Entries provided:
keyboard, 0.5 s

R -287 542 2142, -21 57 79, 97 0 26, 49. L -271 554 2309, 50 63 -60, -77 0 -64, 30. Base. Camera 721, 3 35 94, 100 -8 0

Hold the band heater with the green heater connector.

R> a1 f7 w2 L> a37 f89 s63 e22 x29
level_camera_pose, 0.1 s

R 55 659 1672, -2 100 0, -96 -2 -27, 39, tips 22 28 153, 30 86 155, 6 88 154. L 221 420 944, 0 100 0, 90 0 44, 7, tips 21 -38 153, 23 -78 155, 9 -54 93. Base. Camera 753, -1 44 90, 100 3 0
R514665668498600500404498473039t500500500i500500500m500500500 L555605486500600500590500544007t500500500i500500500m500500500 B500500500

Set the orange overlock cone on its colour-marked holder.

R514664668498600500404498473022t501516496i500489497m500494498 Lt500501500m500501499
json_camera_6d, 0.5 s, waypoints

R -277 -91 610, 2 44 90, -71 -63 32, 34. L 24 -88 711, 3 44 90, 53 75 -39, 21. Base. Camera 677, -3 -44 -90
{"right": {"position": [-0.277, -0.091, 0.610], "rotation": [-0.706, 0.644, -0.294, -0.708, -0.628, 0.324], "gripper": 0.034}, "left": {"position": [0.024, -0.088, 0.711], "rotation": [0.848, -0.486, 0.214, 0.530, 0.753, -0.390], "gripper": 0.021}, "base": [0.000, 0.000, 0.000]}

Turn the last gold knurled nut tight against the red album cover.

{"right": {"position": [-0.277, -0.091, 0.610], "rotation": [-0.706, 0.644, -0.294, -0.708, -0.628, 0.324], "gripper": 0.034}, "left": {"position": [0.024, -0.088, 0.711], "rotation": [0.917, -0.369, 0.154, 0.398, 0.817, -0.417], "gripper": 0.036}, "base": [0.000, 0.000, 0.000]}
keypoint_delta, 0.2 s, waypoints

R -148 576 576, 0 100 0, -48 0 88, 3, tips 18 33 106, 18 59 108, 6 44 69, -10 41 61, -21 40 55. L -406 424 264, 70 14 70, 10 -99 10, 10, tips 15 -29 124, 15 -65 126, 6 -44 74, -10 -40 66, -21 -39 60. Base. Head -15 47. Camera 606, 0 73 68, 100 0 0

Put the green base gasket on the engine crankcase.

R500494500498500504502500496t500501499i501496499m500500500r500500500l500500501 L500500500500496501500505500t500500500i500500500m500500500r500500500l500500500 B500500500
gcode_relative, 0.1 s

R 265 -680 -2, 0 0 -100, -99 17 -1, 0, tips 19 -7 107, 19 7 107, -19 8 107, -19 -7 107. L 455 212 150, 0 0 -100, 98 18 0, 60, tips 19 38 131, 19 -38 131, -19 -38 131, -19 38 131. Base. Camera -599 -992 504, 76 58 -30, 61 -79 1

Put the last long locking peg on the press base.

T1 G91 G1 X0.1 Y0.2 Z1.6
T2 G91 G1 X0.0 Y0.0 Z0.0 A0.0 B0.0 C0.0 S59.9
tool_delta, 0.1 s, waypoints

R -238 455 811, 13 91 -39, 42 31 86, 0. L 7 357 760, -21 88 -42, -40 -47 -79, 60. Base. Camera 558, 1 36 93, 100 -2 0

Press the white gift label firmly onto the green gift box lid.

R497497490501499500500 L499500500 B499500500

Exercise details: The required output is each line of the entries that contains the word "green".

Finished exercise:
Hold the band heater with the green heater connector.
Put the green base gasket on the engine crankcase.
Press the white gift label firmly onto the green gift box lid.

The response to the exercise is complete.